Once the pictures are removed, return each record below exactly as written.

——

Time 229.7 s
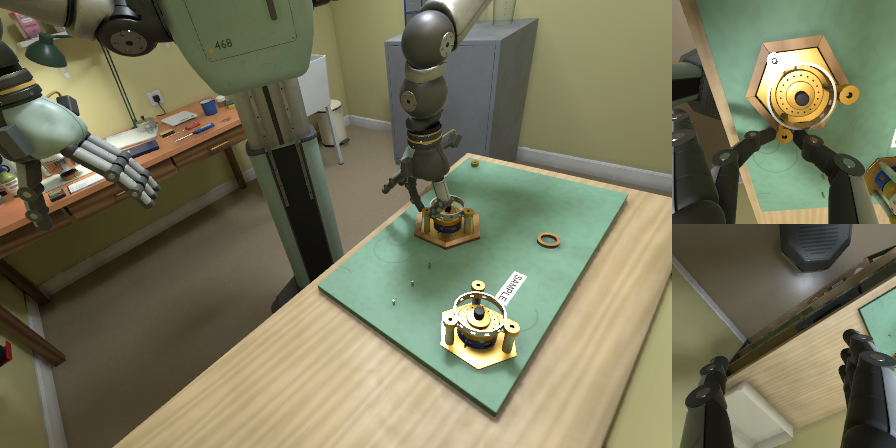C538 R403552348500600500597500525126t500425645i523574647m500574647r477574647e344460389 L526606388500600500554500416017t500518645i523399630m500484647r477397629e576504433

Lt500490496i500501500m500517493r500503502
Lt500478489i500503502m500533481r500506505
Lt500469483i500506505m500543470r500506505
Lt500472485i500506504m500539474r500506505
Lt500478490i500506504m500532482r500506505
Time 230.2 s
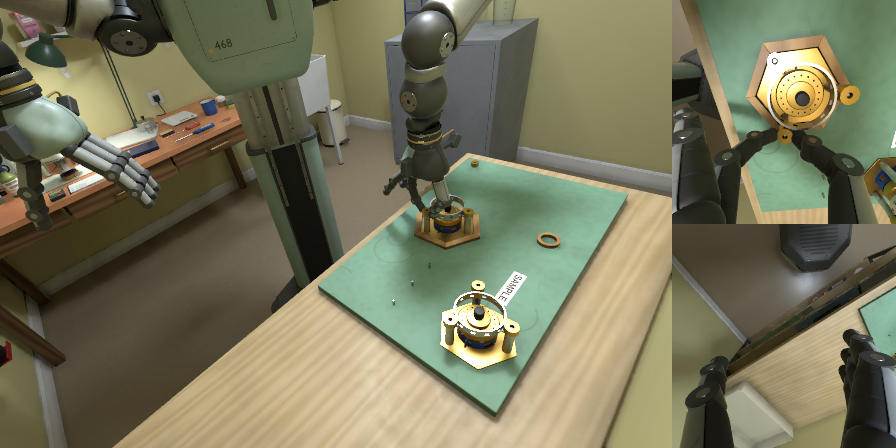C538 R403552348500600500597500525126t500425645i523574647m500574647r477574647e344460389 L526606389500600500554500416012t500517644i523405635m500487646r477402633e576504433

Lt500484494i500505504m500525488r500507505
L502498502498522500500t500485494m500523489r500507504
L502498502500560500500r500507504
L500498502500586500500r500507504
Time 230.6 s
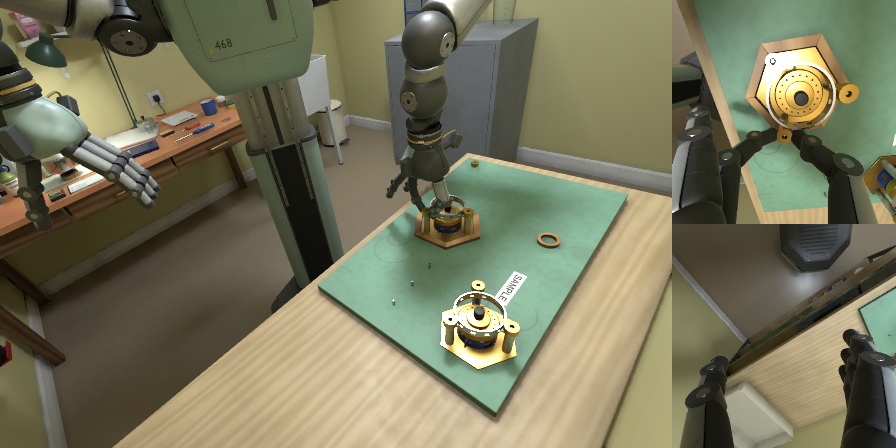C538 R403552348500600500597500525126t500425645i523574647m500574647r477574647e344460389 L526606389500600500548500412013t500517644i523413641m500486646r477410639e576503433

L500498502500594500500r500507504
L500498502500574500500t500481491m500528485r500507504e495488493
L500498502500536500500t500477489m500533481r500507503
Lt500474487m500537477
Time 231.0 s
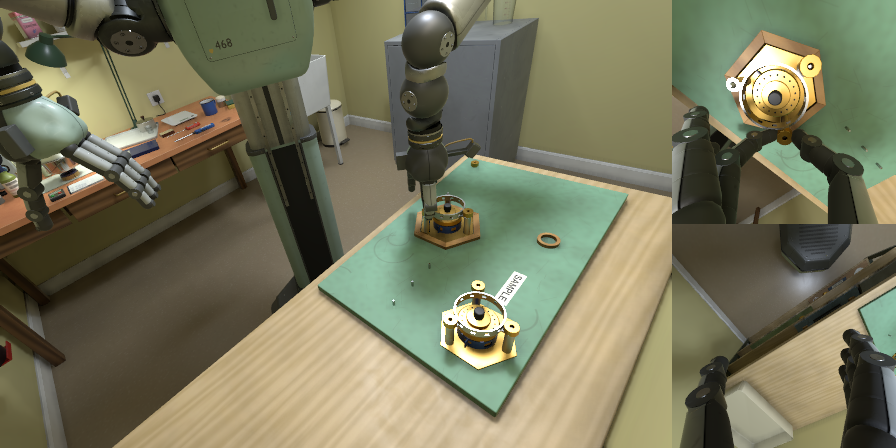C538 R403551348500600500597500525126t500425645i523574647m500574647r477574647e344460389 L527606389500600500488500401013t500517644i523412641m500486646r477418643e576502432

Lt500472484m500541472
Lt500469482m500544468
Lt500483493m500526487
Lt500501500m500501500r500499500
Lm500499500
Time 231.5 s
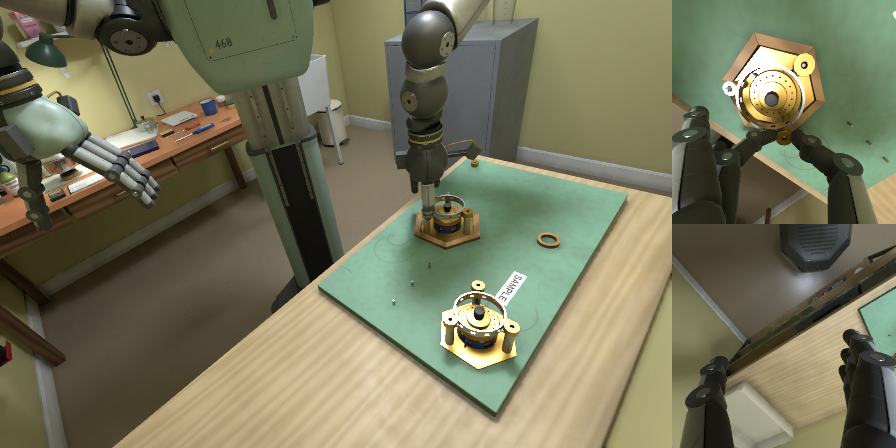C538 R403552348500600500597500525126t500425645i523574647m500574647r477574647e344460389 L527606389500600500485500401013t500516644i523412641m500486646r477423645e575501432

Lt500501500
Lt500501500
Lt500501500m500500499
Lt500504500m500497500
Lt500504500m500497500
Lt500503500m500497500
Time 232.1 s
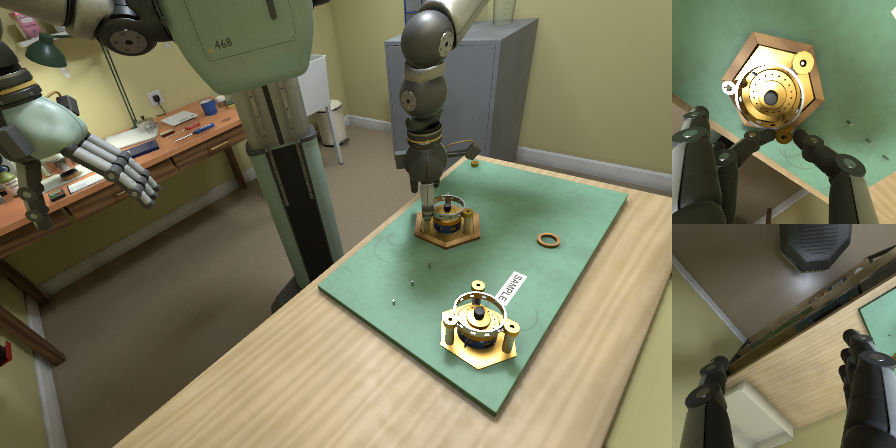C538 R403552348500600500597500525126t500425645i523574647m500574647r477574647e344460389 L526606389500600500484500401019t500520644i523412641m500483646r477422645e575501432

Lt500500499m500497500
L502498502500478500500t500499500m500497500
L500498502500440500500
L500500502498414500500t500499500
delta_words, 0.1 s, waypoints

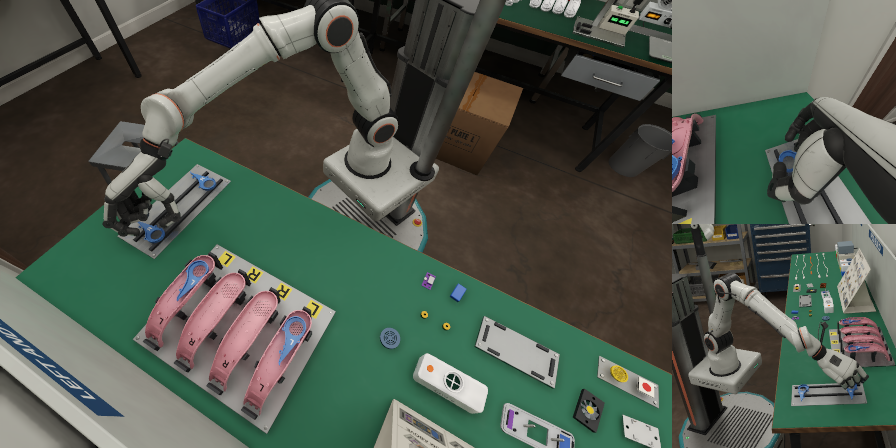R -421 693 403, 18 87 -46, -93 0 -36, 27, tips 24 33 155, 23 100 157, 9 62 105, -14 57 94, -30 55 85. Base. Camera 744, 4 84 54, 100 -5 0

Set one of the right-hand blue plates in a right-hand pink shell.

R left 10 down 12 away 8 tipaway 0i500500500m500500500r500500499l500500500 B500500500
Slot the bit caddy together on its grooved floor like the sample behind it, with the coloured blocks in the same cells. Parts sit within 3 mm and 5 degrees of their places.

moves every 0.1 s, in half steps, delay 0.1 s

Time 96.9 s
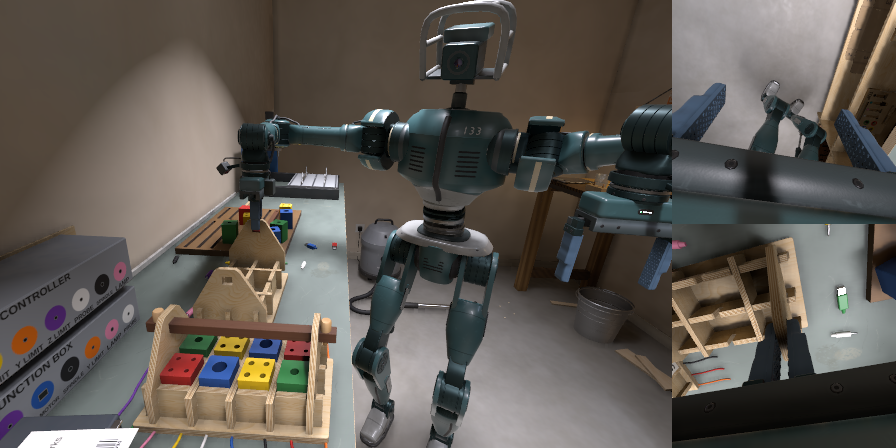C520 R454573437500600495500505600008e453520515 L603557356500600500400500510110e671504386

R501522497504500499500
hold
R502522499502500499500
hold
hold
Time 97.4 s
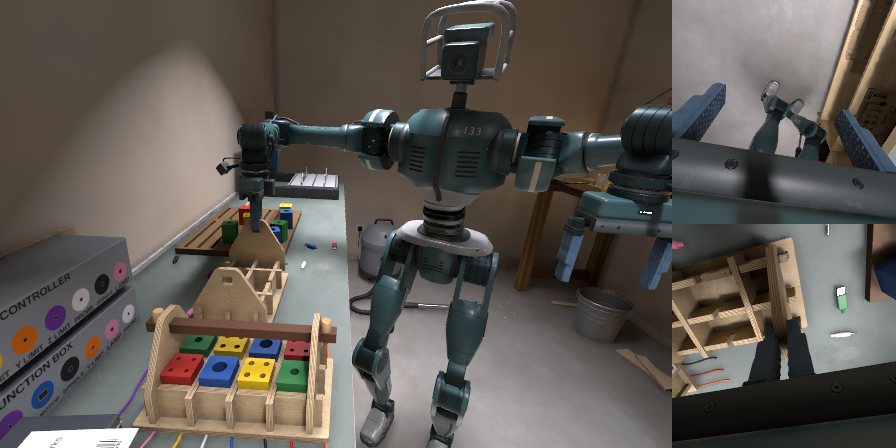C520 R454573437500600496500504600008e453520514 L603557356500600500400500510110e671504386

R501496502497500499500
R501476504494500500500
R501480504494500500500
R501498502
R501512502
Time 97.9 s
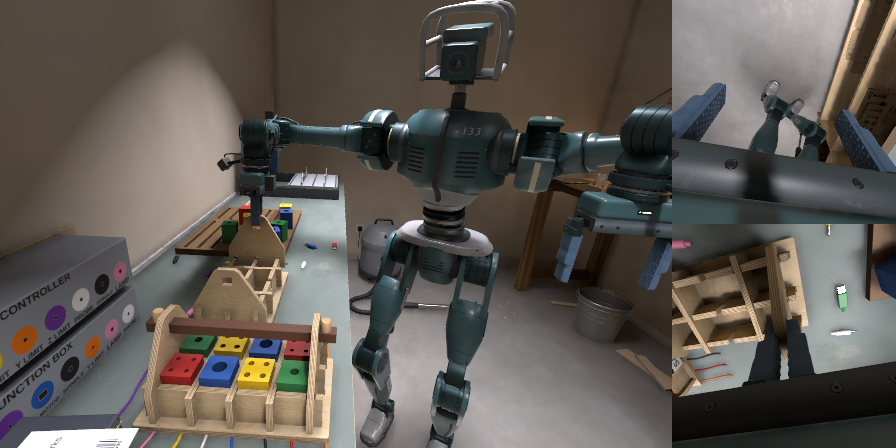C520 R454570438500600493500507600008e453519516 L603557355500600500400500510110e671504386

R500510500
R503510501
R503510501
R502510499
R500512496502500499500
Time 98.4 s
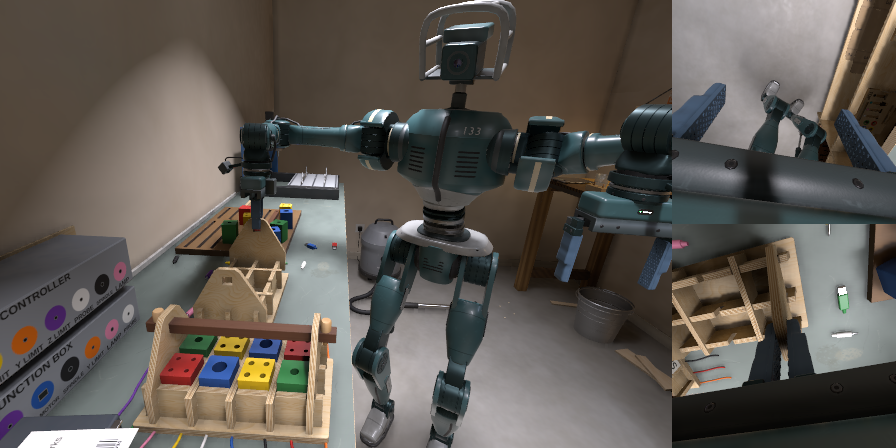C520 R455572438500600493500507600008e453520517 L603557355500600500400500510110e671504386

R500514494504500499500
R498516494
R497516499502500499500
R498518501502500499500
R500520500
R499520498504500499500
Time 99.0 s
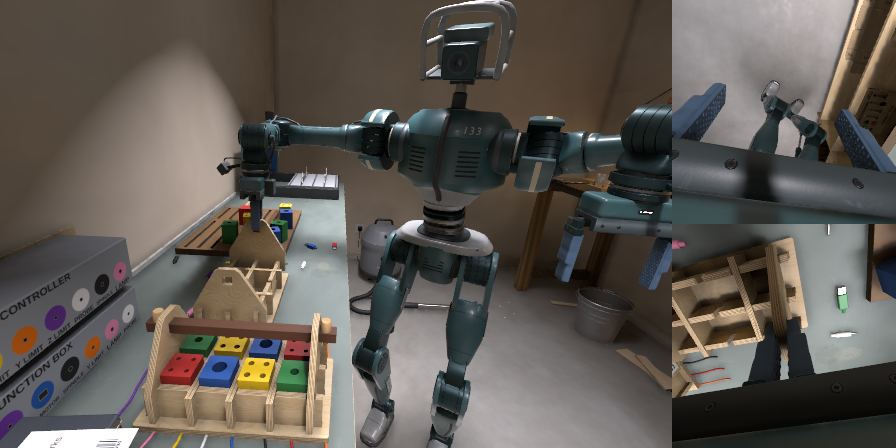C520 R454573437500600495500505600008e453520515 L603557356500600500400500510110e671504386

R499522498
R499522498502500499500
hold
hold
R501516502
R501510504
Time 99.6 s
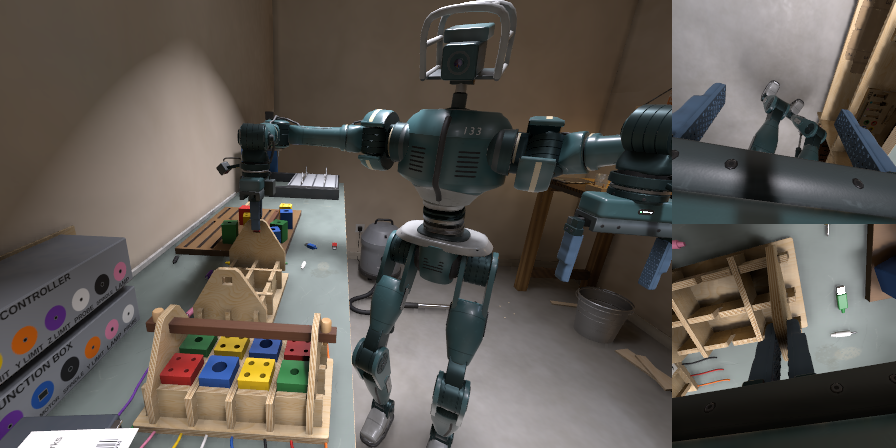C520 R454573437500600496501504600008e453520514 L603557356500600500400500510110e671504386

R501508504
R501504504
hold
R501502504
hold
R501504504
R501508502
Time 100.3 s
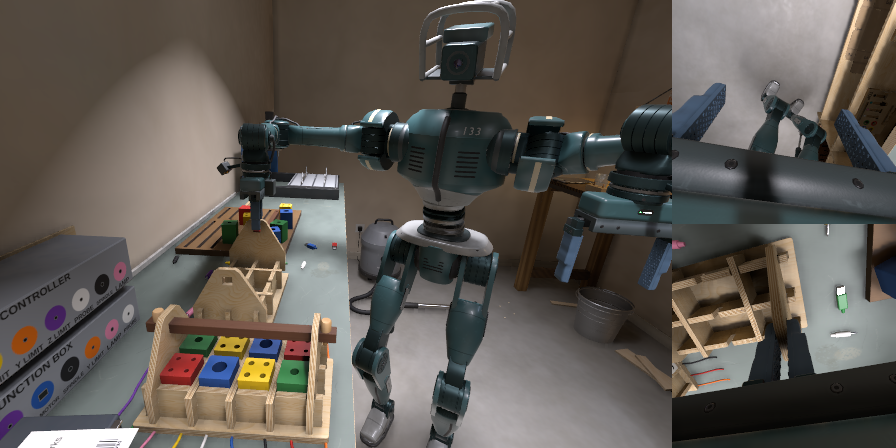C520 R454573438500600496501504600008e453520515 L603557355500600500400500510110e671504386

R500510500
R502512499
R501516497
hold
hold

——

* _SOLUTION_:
Time 229.7 s
C538 R403552348500600500597500525126t500425645i523574647m500574647r477574647e344460389 L526606388500600500554500416017t500518645i523399630m500484647r477397629e576504433

Lt500490496i500501500m500517493r500503502
Lt500478489i500503502m500533481r500506505
Lt500469483i500506505m500543470r500506505
Lt500472485i500506504m500539474r500506505
Lt500478490i500506504m500532482r500506505
Time 230.2 s
C538 R403552348500600500597500525126t500425645i523574647m500574647r477574647e344460389 L526606389500600500554500416012t500517644i523405635m500487646r477402633e576504433

Lt500484494i500505504m500525488r500507505
L502498502498522500500t500485494m500523489r500507504
L502498502500560500500r500507504
L500498502500586500500r500507504
Time 230.6 s
C538 R403552348500600500597500525126t500425645i523574647m500574647r477574647e344460389 L526606389500600500548500412013t500517644i523413641m500486646r477410639e576503433

L500498502500594500500r500507504
L500498502500574500500t500481491m500528485r500507504e495488493
L500498502500536500500t500477489m500533481r500507503
Lt500474487m500537477
Time 231.0 s
C538 R403551348500600500597500525126t500425645i523574647m500574647r477574647e344460389 L527606389500600500488500401013t500517644i523412641m500486646r477418643e576502432

Lt500472484m500541472
Lt500469482m500544468
Lt500483493m500526487
Lt500501500m500501500r500499500
Lm500499500
Time 231.5 s
C538 R403552348500600500597500525126t500425645i523574647m500574647r477574647e344460389 L527606389500600500485500401013t500516644i523412641m500486646r477423645e575501432

Lt500501500
Lt500501500
Lt500501500m500500499
Lt500504500m500497500
Lt500504500m500497500
Lt500503500m500497500
Time 232.1 s
C538 R403552348500600500597500525126t500425645i523574647m500574647r477574647e344460389 L526606389500600500484500401019t500520644i523412641m500483646r477422645e575501432

Lt500500499m500497500
L502498502500478500500t500499500m500497500
L500498502500440500500
L500500502498414500500t500499500
delta_words, 0.1 s, waypoints

R -421 693 403, 18 87 -46, -93 0 -36, 27, tips 24 33 155, 23 100 157, 9 62 105, -14 57 94, -30 55 85. Base. Camera 744, 4 84 54, 100 -5 0

Set one of the right-hand blue plates in a right-hand pink shell.

R left 10 down 12 away 8 tipaway 0i500500500m500500500r500500499l500500500 B500500500
Slot the bit caddy together on its grooved floor like the sample behind it, with the coloured blocks in the same cells. Parts sit within 3 mm and 5 degrees of their places.

moves every 0.1 s, in half steps, delay 0.1 s

Time 96.9 s
C520 R454573437500600495500505600008e453520515 L603557356500600500400500510110e671504386

R501522497504500499500
hold
R502522499502500499500
hold
hold
Time 97.4 s
C520 R454573437500600496500504600008e453520514 L603557356500600500400500510110e671504386

R501496502497500499500
R501476504494500500500
R501480504494500500500
R501498502
R501512502
Time 97.9 s
C520 R454570438500600493500507600008e453519516 L603557355500600500400500510110e671504386

R500510500
R503510501
R503510501
R502510499
R500512496502500499500
Time 98.4 s
C520 R455572438500600493500507600008e453520517 L603557355500600500400500510110e671504386

R500514494504500499500
R498516494
R497516499502500499500
R498518501502500499500
R500520500
R499520498504500499500
Time 99.0 s
C520 R454573437500600495500505600008e453520515 L603557356500600500400500510110e671504386

R499522498
R499522498502500499500
hold
hold
R501516502
R501510504
Time 99.6 s
C520 R454573437500600496501504600008e453520514 L603557356500600500400500510110e671504386

R501508504
R501504504
hold
R501502504
hold
R501504504
R501508502
Time 100.3 s
C520 R454573438500600496501504600008e453520515 L603557355500600500400500510110e671504386

R500510500
R502512499
R501516497
hold
hold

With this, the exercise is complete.